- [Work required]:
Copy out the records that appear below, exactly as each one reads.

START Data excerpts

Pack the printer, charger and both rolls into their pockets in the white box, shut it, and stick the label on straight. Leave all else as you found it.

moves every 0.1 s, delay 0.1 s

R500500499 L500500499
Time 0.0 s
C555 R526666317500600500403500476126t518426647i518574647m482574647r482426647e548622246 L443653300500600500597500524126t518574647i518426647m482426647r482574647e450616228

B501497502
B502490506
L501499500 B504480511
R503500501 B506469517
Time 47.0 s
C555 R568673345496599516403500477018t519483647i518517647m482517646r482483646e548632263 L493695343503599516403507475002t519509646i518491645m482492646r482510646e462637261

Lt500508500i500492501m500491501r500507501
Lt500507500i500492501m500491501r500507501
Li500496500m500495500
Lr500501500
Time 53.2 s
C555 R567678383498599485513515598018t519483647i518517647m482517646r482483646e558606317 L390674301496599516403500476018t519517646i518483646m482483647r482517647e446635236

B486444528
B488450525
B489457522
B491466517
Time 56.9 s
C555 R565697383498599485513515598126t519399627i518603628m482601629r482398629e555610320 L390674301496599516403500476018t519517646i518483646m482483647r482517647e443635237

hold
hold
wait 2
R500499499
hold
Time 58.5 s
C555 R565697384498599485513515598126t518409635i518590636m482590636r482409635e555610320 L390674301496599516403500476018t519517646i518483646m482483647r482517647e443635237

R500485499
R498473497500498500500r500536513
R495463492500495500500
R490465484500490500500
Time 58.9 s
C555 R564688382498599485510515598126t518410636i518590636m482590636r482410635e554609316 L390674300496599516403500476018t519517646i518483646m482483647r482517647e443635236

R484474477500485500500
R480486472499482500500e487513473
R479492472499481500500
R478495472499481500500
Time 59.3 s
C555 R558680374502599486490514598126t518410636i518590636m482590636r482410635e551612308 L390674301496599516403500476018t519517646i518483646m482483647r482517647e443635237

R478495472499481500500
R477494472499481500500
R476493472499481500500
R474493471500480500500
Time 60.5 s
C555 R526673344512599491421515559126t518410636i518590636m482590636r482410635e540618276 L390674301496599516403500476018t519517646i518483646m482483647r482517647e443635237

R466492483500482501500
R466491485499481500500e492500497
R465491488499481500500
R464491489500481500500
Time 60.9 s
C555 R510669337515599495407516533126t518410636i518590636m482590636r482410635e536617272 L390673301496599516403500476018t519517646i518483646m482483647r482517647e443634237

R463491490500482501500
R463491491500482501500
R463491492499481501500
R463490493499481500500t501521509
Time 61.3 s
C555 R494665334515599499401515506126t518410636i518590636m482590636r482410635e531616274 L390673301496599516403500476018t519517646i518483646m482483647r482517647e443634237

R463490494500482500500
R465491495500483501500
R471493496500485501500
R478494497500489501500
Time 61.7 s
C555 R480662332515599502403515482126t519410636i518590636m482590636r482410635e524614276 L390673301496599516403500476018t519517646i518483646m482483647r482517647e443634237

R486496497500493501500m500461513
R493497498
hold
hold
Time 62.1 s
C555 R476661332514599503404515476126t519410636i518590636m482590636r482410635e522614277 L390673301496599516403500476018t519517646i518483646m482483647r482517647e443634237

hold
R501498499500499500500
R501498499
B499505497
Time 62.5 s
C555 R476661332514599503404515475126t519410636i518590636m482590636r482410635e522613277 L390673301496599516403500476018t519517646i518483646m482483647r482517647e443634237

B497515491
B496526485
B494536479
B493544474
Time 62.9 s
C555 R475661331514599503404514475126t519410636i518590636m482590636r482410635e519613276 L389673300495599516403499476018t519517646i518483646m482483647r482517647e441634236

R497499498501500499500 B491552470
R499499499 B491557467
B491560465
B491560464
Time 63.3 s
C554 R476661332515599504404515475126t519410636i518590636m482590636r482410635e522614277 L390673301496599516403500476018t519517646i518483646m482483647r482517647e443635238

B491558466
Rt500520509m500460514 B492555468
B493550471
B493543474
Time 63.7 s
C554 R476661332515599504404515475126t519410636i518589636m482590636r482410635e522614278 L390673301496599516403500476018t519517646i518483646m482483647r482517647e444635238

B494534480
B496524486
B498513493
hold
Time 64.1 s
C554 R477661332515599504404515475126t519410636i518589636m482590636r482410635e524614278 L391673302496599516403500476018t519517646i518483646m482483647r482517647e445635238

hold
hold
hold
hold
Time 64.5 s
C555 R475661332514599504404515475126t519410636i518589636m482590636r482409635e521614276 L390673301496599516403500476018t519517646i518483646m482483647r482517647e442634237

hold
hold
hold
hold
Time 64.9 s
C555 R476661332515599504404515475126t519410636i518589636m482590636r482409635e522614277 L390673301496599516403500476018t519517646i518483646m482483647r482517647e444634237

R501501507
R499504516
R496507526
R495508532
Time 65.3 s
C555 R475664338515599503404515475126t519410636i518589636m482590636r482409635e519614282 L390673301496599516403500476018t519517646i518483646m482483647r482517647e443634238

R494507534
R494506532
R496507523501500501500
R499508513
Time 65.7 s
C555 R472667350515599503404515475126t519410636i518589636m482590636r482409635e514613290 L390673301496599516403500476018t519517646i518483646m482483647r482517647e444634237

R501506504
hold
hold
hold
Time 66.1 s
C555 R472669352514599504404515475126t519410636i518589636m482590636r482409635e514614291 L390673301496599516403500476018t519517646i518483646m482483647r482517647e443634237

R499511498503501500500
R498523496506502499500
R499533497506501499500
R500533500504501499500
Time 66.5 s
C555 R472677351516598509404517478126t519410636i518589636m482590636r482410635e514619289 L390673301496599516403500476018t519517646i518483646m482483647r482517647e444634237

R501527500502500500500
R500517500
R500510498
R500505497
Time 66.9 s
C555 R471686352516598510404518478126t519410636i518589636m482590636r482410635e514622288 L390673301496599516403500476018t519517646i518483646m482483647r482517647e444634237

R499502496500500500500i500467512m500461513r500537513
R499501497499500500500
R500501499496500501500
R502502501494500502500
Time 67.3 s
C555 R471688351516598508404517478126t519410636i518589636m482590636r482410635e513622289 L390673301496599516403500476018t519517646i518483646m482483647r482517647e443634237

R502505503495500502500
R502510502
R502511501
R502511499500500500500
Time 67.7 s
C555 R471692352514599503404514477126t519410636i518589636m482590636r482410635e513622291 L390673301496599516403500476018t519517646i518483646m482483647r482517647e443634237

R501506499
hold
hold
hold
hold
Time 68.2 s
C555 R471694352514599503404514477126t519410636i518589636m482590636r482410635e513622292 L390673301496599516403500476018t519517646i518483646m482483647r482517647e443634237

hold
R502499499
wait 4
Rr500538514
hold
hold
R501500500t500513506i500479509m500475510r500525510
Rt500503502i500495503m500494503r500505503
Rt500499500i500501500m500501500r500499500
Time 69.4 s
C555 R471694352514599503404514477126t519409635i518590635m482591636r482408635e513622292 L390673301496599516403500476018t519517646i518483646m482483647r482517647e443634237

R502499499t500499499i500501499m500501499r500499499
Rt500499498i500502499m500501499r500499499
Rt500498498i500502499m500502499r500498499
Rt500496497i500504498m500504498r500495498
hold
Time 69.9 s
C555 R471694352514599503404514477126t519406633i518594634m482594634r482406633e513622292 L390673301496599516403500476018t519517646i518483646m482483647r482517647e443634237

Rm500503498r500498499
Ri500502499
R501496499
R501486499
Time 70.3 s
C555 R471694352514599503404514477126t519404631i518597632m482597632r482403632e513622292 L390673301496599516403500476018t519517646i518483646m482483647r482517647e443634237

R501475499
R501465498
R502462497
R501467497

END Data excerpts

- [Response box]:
Pack the printer, charger and both rolls into their pockets in the white box, shut it, and stick the label on straight. Leave all else as you found it.

moves every 0.1 s, delay 0.1 s

R500500499 L500500499
Time 0.0 s
C555 R526666317500600500403500476126t518426647i518574647m482574647r482426647e548622246 L443653300500600500597500524126t518574647i518426647m482426647r482574647e450616228

B501497502
B502490506
L501499500 B504480511
R503500501 B506469517
Time 47.0 s
C555 R568673345496599516403500477018t519483647i518517647m482517646r482483646e548632263 L493695343503599516403507475002t519509646i518491645m482492646r482510646e462637261

Lt500508500i500492501m500491501r500507501
Lt500507500i500492501m500491501r500507501
Li500496500m500495500
Lr500501500
Time 53.2 s
C555 R567678383498599485513515598018t519483647i518517647m482517646r482483646e558606317 L390674301496599516403500476018t519517646i518483646m482483647r482517647e446635236

B486444528
B488450525
B489457522
B491466517
Time 56.9 s
C555 R565697383498599485513515598126t519399627i518603628m482601629r482398629e555610320 L390674301496599516403500476018t519517646i518483646m482483647r482517647e443635237

hold
hold
wait 2
R500499499
hold
Time 58.5 s
C555 R565697384498599485513515598126t518409635i518590636m482590636r482409635e555610320 L390674301496599516403500476018t519517646i518483646m482483647r482517647e443635237

R500485499
R498473497500498500500r500536513
R495463492500495500500
R490465484500490500500
Time 58.9 s
C555 R564688382498599485510515598126t518410636i518590636m482590636r482410635e554609316 L390674300496599516403500476018t519517646i518483646m482483647r482517647e443635236

R484474477500485500500
R480486472499482500500e487513473
R479492472499481500500
R478495472499481500500
Time 59.3 s
C555 R558680374502599486490514598126t518410636i518590636m482590636r482410635e551612308 L390674301496599516403500476018t519517646i518483646m482483647r482517647e443635237

R478495472499481500500
R477494472499481500500
R476493472499481500500
R474493471500480500500
Time 60.5 s
C555 R526673344512599491421515559126t518410636i518590636m482590636r482410635e540618276 L390674301496599516403500476018t519517646i518483646m482483647r482517647e443635237

R466492483500482501500
R466491485499481500500e492500497
R465491488499481500500
R464491489500481500500
Time 60.9 s
C555 R510669337515599495407516533126t518410636i518590636m482590636r482410635e536617272 L390673301496599516403500476018t519517646i518483646m482483647r482517647e443634237

R463491490500482501500
R463491491500482501500
R463491492499481501500
R463490493499481500500t501521509
Time 61.3 s
C555 R494665334515599499401515506126t518410636i518590636m482590636r482410635e531616274 L390673301496599516403500476018t519517646i518483646m482483647r482517647e443634237

R463490494500482500500
R465491495500483501500
R471493496500485501500
R478494497500489501500
Time 61.7 s
C555 R480662332515599502403515482126t519410636i518590636m482590636r482410635e524614276 L390673301496599516403500476018t519517646i518483646m482483647r482517647e443634237

R486496497500493501500m500461513
R493497498
hold
hold
Time 62.1 s
C555 R476661332514599503404515476126t519410636i518590636m482590636r482410635e522614277 L390673301496599516403500476018t519517646i518483646m482483647r482517647e443634237

hold
R501498499500499500500
R501498499
B499505497
Time 62.5 s
C555 R476661332514599503404515475126t519410636i518590636m482590636r482410635e522613277 L390673301496599516403500476018t519517646i518483646m482483647r482517647e443634237

B497515491
B496526485
B494536479
B493544474
Time 62.9 s
C555 R475661331514599503404514475126t519410636i518590636m482590636r482410635e519613276 L389673300495599516403499476018t519517646i518483646m482483647r482517647e441634236

R497499498501500499500 B491552470
R499499499 B491557467
B491560465
B491560464
Time 63.3 s
C554 R476661332515599504404515475126t519410636i518590636m482590636r482410635e522614277 L390673301496599516403500476018t519517646i518483646m482483647r482517647e443635238

B491558466
Rt500520509m500460514 B492555468
B493550471
B493543474
Time 63.7 s
C554 R476661332515599504404515475126t519410636i518589636m482590636r482410635e522614278 L390673301496599516403500476018t519517646i518483646m482483647r482517647e444635238

B494534480
B496524486
B498513493
hold
Time 64.1 s
C554 R477661332515599504404515475126t519410636i518589636m482590636r482410635e524614278 L391673302496599516403500476018t519517646i518483646m482483647r482517647e445635238

hold
hold
hold
hold
Time 64.5 s
C555 R475661332514599504404515475126t519410636i518589636m482590636r482409635e521614276 L390673301496599516403500476018t519517646i518483646m482483647r482517647e442634237

hold
hold
hold
hold
Time 64.9 s
C555 R476661332515599504404515475126t519410636i518589636m482590636r482409635e522614277 L390673301496599516403500476018t519517646i518483646m482483647r482517647e444634237

R501501507
R499504516
R496507526
R495508532
Time 65.3 s
C555 R475664338515599503404515475126t519410636i518589636m482590636r482409635e519614282 L390673301496599516403500476018t519517646i518483646m482483647r482517647e443634238

R494507534
R494506532
R496507523501500501500
R499508513
Time 65.7 s
C555 R472667350515599503404515475126t519410636i518589636m482590636r482409635e514613290 L390673301496599516403500476018t519517646i518483646m482483647r482517647e444634237

R501506504
hold
hold
hold
Time 66.1 s
C555 R472669352514599504404515475126t519410636i518589636m482590636r482409635e514614291 L390673301496599516403500476018t519517646i518483646m482483647r482517647e443634237

R499511498503501500500
R498523496506502499500
R499533497506501499500
R500533500504501499500
Time 66.5 s
C555 R472677351516598509404517478126t519410636i518589636m482590636r482410635e514619289 L390673301496599516403500476018t519517646i518483646m482483647r482517647e444634237

R501527500502500500500
R500517500
R500510498
R500505497
Time 66.9 s
C555 R471686352516598510404518478126t519410636i518589636m482590636r482410635e514622288 L390673301496599516403500476018t519517646i518483646m482483647r482517647e444634237

R499502496500500500500i500467512m500461513r500537513
R499501497499500500500
R500501499496500501500
R502502501494500502500
Time 67.3 s
C555 R471688351516598508404517478126t519410636i518589636m482590636r482410635e513622289 L390673301496599516403500476018t519517646i518483646m482483647r482517647e443634237

R502505503495500502500
R502510502
R502511501
R502511499500500500500
Time 67.7 s
C555 R471692352514599503404514477126t519410636i518589636m482590636r482410635e513622291 L390673301496599516403500476018t519517646i518483646m482483647r482517647e443634237

R501506499
hold
hold
hold
hold
Time 68.2 s
C555 R471694352514599503404514477126t519410636i518589636m482590636r482410635e513622292 L390673301496599516403500476018t519517646i518483646m482483647r482517647e443634237

hold
R502499499
wait 4
Rr500538514
hold
hold
R501500500t500513506i500479509m500475510r500525510
Rt500503502i500495503m500494503r500505503
Rt500499500i500501500m500501500r500499500
Time 69.4 s
C555 R471694352514599503404514477126t519409635i518590635m482591636r482408635e513622292 L390673301496599516403500476018t519517646i518483646m482483647r482517647e443634237

R502499499t500499499i500501499m500501499r500499499
Rt500499498i500502499m500501499r500499499
Rt500498498i500502499m500502499r500498499
Rt500496497i500504498m500504498r500495498
hold
Time 69.9 s
C555 R471694352514599503404514477126t519406633i518594634m482594634r482406633e513622292 L390673301496599516403500476018t519517646i518483646m482483647r482517647e443634237

Rm500503498r500498499
Ri500502499
R501496499
R501486499
Time 70.3 s
C555 R471694352514599503404514477126t519404631i518597632m482597632r482403632e513622292 L390673301496599516403500476018t519517646i518483646m482483647r482517647e443634237

R501475499
R501465498
R502462497
R501467497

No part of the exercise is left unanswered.